スタバはかつて「希少価値」がよかった、知ってるとマニアっぽい、知ってることがステイタス、みたいなのがよかったのに、出店をしすぎてそれがなくなっちゃったどころか、「流行遅れのステイタス」のようになってしまったので逆に足を遠ざけてしまった、といった分析をみたことがあります。

相変わらず人通りの多いところでは客も多いので、ちょっとは小洒落ているが普通の喫茶店よりは儲かっているが、一時の勢いと比べたら、、、ってな感じでは。

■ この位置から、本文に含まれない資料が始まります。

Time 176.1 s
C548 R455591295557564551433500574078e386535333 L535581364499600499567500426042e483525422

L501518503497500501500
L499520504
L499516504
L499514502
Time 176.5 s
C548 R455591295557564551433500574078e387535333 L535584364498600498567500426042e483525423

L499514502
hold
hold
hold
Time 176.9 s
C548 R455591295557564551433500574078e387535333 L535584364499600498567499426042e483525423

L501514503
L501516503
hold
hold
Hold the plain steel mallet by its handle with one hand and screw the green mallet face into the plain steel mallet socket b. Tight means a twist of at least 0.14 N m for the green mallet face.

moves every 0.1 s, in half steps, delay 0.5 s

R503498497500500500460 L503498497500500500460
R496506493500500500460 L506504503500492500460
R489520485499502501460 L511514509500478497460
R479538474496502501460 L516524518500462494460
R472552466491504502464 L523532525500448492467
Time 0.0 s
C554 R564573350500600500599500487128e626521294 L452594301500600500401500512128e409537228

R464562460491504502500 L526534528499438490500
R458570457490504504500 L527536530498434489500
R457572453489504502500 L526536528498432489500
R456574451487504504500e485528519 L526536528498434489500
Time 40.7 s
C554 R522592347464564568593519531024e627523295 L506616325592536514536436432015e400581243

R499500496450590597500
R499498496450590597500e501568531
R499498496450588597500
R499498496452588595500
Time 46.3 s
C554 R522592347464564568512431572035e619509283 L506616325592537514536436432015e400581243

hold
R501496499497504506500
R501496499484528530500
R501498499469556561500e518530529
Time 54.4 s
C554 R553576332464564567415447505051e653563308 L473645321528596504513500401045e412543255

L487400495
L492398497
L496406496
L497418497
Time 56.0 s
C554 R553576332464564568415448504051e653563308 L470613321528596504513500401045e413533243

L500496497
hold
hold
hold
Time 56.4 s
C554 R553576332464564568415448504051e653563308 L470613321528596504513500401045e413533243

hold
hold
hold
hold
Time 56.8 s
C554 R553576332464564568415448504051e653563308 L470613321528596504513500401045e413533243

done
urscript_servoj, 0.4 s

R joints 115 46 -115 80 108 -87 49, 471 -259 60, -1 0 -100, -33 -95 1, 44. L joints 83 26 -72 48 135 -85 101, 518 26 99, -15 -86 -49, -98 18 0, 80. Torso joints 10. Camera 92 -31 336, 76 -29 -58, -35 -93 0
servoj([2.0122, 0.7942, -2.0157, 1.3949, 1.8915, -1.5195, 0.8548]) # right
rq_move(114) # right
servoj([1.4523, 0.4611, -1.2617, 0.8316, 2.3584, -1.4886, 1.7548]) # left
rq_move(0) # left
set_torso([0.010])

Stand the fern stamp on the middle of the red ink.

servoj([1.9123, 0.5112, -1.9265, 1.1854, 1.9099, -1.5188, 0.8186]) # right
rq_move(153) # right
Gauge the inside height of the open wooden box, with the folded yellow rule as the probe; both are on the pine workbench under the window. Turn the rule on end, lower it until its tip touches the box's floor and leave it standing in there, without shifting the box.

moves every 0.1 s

私がスタバにいかない理由。それは、、、公衆無線LANが充実してないから、なのですが(Cafe de CRIEかPRONTO、DOUTORに行きます。香港でもPacific Coffeeに行っちゃいますし)、そういうのはどうして充実させないんだろう。あとやっぱりちょっと高いイメージもあるかな。
Posted by GIN at 2009年06月26日 06:47
GINさん

こんにちは、堀です。
私こそ無沙汰しております。

> スタバはかつて「希少価値」が
「希少価値」は、多店舗化により、基本、激減します。
スタバの経営者も、これは多店舗化を決断した時、内諾した。
が、多店舗化により新たに創出できる&強化できる(orしなければいけない)と考えていた価値が、想定していた以上に考え倒れになっている。
私の、勝手にこう推量しています。(笑)

> 公衆無線LANが充実してないから。
公衆無線lanは大してコストがかかりません。
なのにやらないのだから、同社は対象ユーザーを同社の対象客と定義していないのでは?

> あとやっぱりちょっと高いイメージもあるかな。
GINさんも、「価格に見合う価値」が感じられないのですね。
やはり、ここがツボかもしれません。(笑)
Posted by 堀 公夫 at 2009年06月26日 08:58
堀さん

お久しぶりです。
スターバックスの株主である私(←1株でえらそうな!笑)もスタバにはほとんど行きません。

他のコーヒーショップがあればそっちに行きます。何でかていうと単純に「高い!」からですね。「一サラリーマン」にはちとためらう値段だと思います。。。ドトールやベローチェとの値段の差が僕にはわかりません。(安上がりなお口です。)

しかし、年に1回送られてくる株主優待券では値段を気にせず頼めるので「一番高いのください!!」と鼻息を荒くして頼んでいます。笑 

株主としては(←また偉そうに!)、堀さんのような経営者には毎日スタバに通って欲しいですね。笑

Posted by Yみやたかし at 2009年06月30日 13:28
Yみやたかしさん

こんにちは、堀です。
コメントをありがとうございます。

> 堀さんのような経営者には毎日スタバに通って欲しいですね。笑
「堀さんのような経営者」とはいかなる経営者か非常に気になりますが(笑)、経営がわかる貴重なスタバ株主であろうYみやたかしさんのご意向はしかと頂戴しました!